This is typical activist judging: determine that an outcome is unacceptable, admit that ordinarily judicial power would not reach far enough to remedy this type of situation, hold that this particular situation is uniquely bad, then find a way to legally justify the desired outcome with a lengthy judicial opinion.

Good work has already been done on the analysis of this case; Ed Whelan provides an excellent take on the legal shortcomings of the Moore decision at National Review. I write not so much to add to the legal analysis as to emphasize that this is a uniquely unprecedented and dangerous decision.

Put aside the above argument that this decision creates an absurd second-class legislator who can sometimes validly legislate but cannot make major decisions on matters such as constitutional amendments. Put aside also the fact that Justice Anita Earls, who wrote the majority decision, was an attorney representing the plaintiffs in the series of Covington cases. These instances would not make the case stand out as worthy of national attention in a sea of similarly activist case law. There is something far worse lurking behind the Moore decision.

The reasoning above is bad, but the implication of the Court's ultimate holding on separation of powers that is truly frightening. The outcome in the case is that the “acts proposing constitutional amendments passed by a legislature composed of a substantial number of legislators elected from unconstitutionally racially gerrymandered legislative districts, after the unlawfulness of those districts has been conclusively established, are not automatically shielded by application of the de facto officer doctrine.” In short, if the court thinks that enough legislators in a legislature represent “unconstitutionally racially gerrymandered” districts, that legislature might no longer have the power to propose constitutional amendments. 

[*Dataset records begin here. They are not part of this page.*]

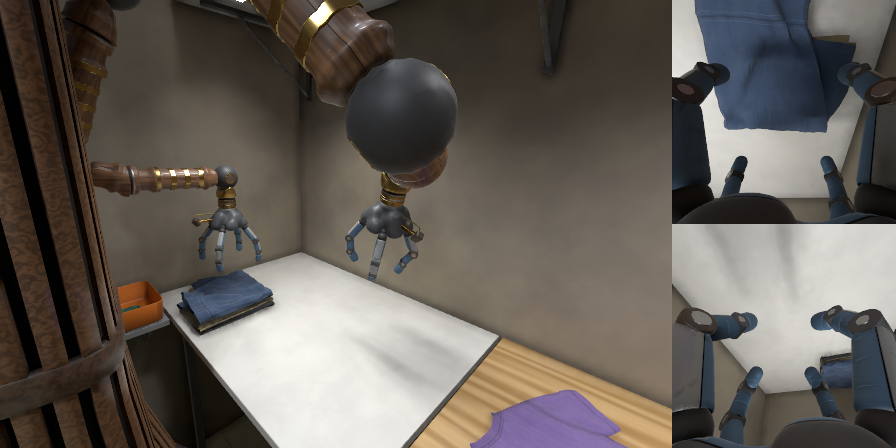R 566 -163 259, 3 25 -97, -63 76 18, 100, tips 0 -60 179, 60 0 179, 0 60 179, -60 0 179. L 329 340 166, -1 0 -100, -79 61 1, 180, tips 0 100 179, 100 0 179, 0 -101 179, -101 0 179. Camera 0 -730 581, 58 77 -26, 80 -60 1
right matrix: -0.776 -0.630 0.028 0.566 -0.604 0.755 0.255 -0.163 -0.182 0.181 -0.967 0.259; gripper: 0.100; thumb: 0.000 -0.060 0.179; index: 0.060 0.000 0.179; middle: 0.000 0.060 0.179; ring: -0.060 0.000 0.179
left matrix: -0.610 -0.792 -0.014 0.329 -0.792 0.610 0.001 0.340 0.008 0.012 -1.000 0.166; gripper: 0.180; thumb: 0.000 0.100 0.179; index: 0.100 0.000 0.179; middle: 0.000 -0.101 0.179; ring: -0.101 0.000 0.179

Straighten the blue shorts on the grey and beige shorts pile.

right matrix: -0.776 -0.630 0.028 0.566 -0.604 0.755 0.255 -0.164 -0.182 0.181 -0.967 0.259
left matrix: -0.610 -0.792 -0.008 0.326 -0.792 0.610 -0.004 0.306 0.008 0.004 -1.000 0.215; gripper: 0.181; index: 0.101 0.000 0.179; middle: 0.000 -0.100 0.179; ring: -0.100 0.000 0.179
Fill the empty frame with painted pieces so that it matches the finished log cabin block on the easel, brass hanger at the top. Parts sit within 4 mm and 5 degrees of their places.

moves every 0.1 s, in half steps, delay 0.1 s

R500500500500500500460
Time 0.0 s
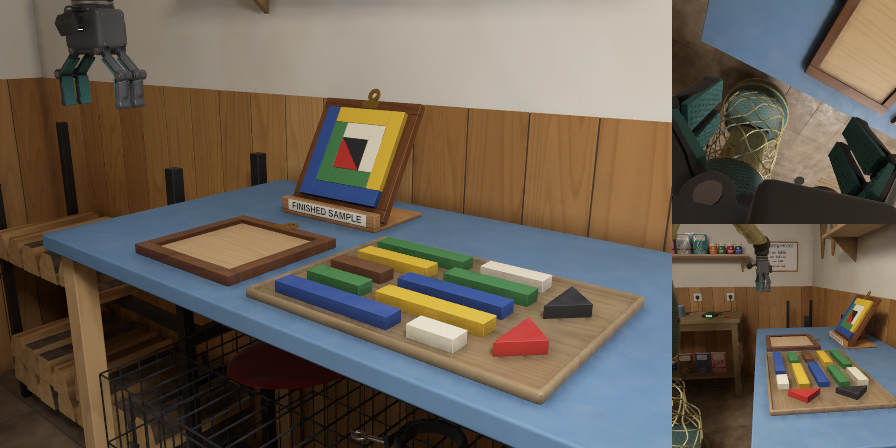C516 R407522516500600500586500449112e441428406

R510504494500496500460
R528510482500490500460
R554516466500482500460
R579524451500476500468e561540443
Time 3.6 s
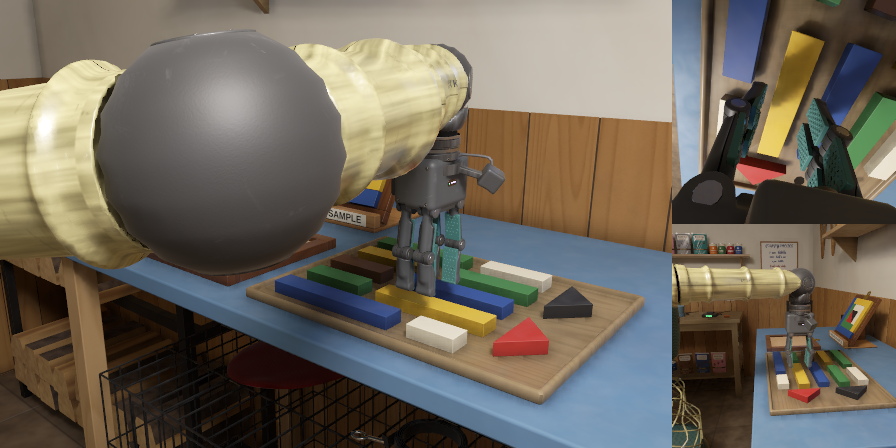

A precedent has just been set in North Carolina that, if the Court finds enough racism or political tampering in the creation of legislative districts, the Court may have the ability to void constitutional amendments passed by that legislature. Conservatives have been dismayed for decades that the courts either strike down conservative statutes by claiming they are unconstitutional or interpret constitutional provisions in ridiculous ways to achieve policy ends. But in those cases, the courts are at least paying lip service to the fact that their highest authority is their constitution. Something different has happened here. The Court has actually managed to say that, in certain circumstances, it may throw out portions of the constitution, if those portions were passed by enough legislators the Court deems illegitimate.

The left likes to picket, riot, and incite violence in the face of such adverse political and legal outcomes. Conservatives should not follow suit, but we should be no less aggressive in taking action. This decision should be reviewed by the U.S. Supreme Court, and every conservative legal operation should get involved in that case. Other jurisdictions should openly refuse to follow such a dangerous precedent. And the people of North Carolina should impeach the N.C. Supreme Court justices who have dared to tell them their duly elected representatives may not amend the constitution if the high court doesn’t like the circumstances surrounding the amendment process. The courts are bound by their constitutions. They should have no voice in the political process that creates or amends those constitutions. If the separation of powers doesn’t mean that, it doesn’t mean anything. And then we are all in trouble.